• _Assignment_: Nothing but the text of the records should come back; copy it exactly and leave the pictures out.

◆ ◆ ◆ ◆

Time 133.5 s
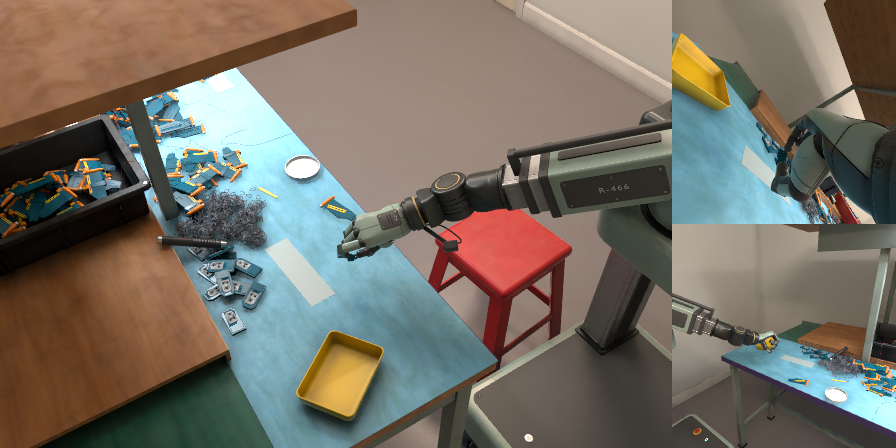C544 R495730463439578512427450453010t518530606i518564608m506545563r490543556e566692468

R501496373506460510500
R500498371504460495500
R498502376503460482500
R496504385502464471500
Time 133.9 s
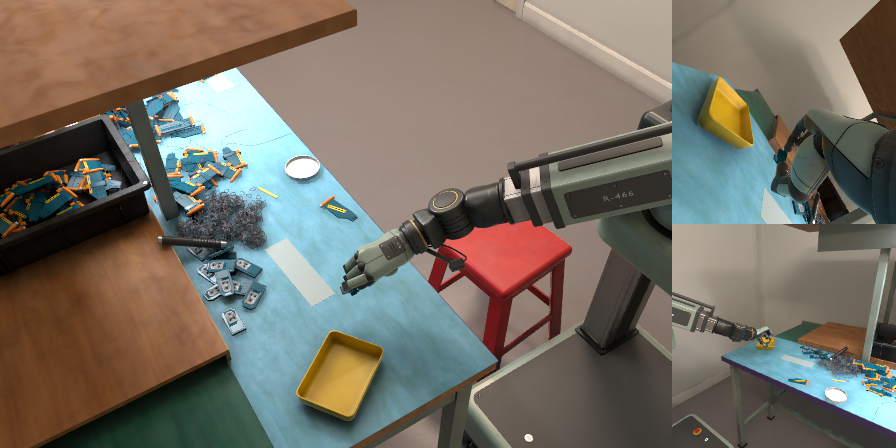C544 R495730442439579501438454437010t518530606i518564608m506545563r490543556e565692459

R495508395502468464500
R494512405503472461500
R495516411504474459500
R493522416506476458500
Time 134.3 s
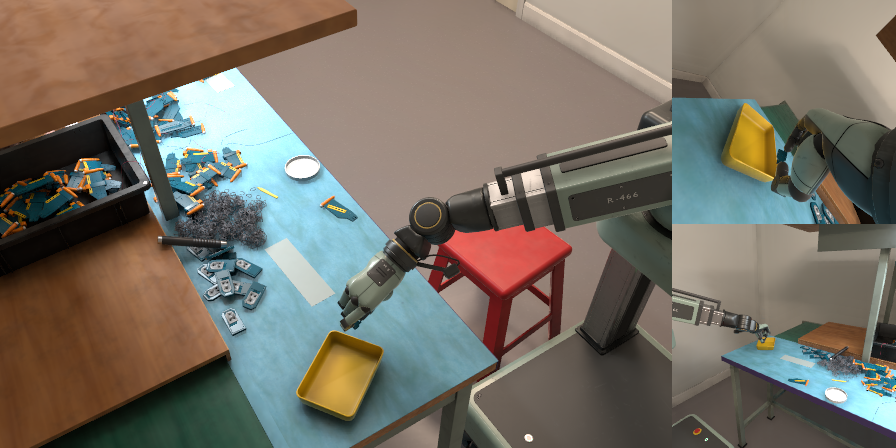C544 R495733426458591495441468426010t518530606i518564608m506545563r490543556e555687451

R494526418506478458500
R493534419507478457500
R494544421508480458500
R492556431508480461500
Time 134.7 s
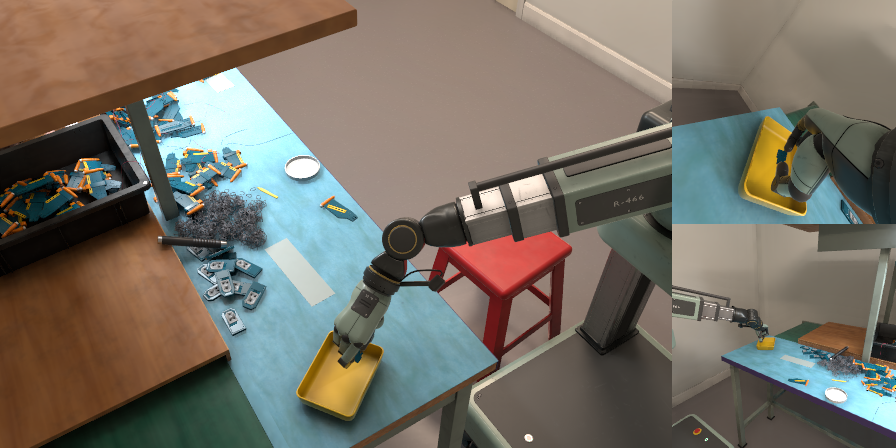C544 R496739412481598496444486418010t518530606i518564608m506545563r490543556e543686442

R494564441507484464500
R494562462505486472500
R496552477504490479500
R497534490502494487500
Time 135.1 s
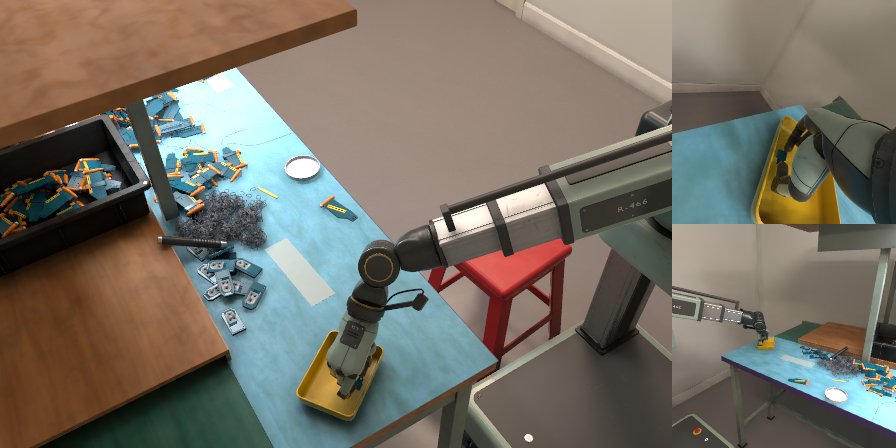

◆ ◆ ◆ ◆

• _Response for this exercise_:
Time 133.5 s
C544 R495730463439578512427450453010t518530606i518564608m506545563r490543556e566692468

R501496373506460510500
R500498371504460495500
R498502376503460482500
R496504385502464471500
Time 133.9 s
C544 R495730442439579501438454437010t518530606i518564608m506545563r490543556e565692459

R495508395502468464500
R494512405503472461500
R495516411504474459500
R493522416506476458500
Time 134.3 s
C544 R495733426458591495441468426010t518530606i518564608m506545563r490543556e555687451

R494526418506478458500
R493534419507478457500
R494544421508480458500
R492556431508480461500
Time 134.7 s
C544 R496739412481598496444486418010t518530606i518564608m506545563r490543556e543686442

R494564441507484464500
R494562462505486472500
R496552477504490479500
R497534490502494487500
Time 135.1 s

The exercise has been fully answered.